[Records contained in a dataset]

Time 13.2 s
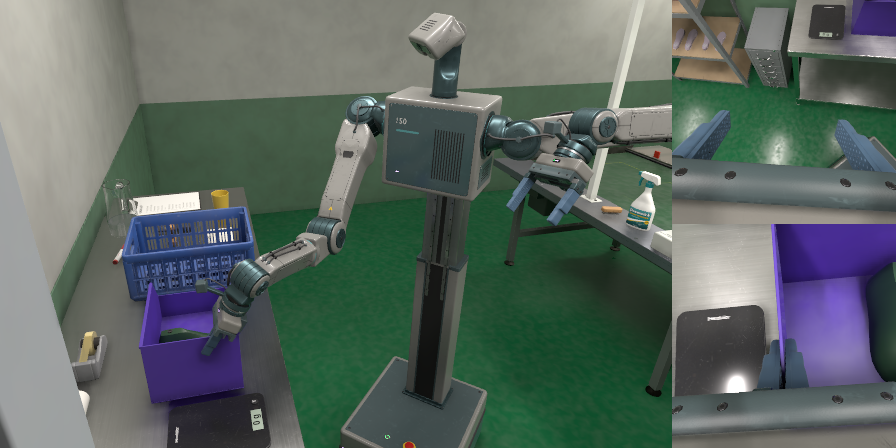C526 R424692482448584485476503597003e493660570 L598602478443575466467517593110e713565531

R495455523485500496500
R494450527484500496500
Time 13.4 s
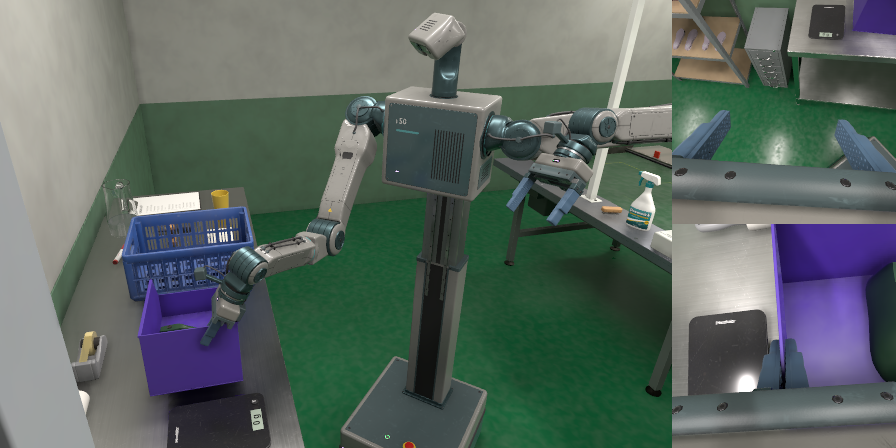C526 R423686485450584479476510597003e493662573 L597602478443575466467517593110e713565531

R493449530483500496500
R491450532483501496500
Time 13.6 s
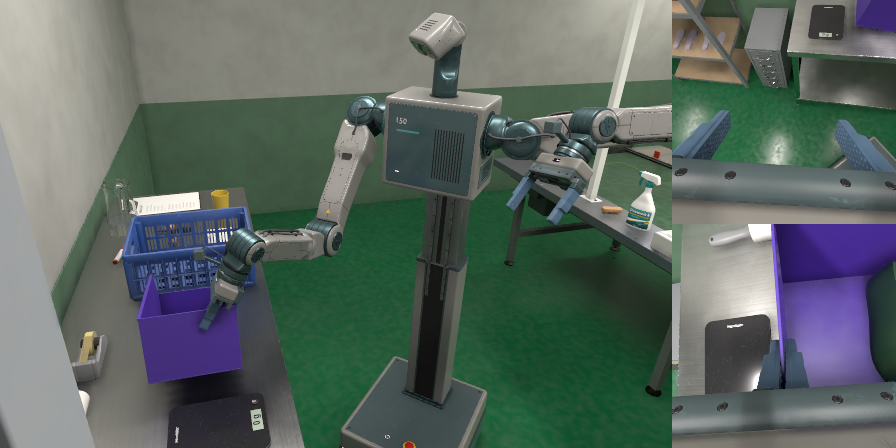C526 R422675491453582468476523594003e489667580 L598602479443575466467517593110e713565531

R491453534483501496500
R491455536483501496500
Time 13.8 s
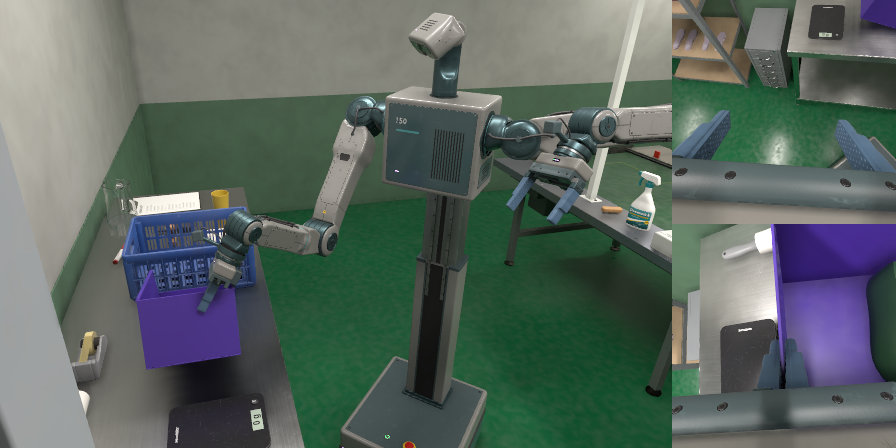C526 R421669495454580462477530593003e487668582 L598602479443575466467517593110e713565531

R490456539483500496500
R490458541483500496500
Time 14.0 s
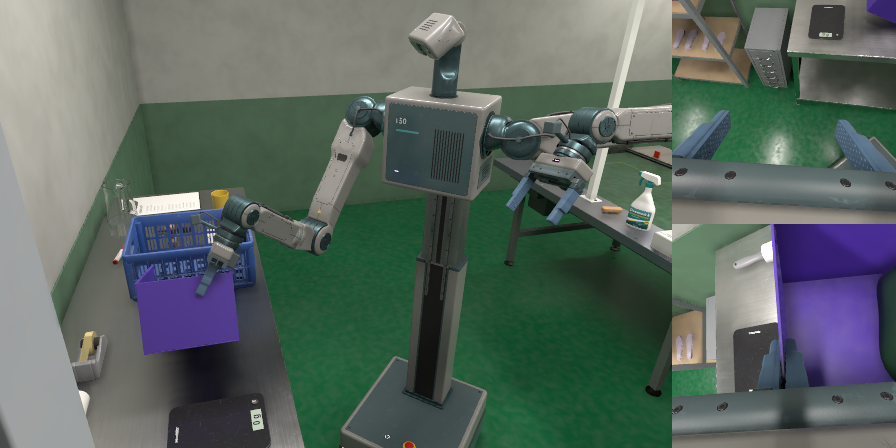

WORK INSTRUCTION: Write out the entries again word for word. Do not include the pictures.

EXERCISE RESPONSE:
Time 13.2 s
C526 R424692482448584485476503597003e493660570 L598602478443575466467517593110e713565531

R495455523485500496500
R494450527484500496500
Time 13.4 s
C526 R423686485450584479476510597003e493662573 L597602478443575466467517593110e713565531

R493449530483500496500
R491450532483501496500
Time 13.6 s
C526 R422675491453582468476523594003e489667580 L598602479443575466467517593110e713565531

R491453534483501496500
R491455536483501496500
Time 13.8 s
C526 R421669495454580462477530593003e487668582 L598602479443575466467517593110e713565531

R490456539483500496500
R490458541483500496500
Time 14.0 s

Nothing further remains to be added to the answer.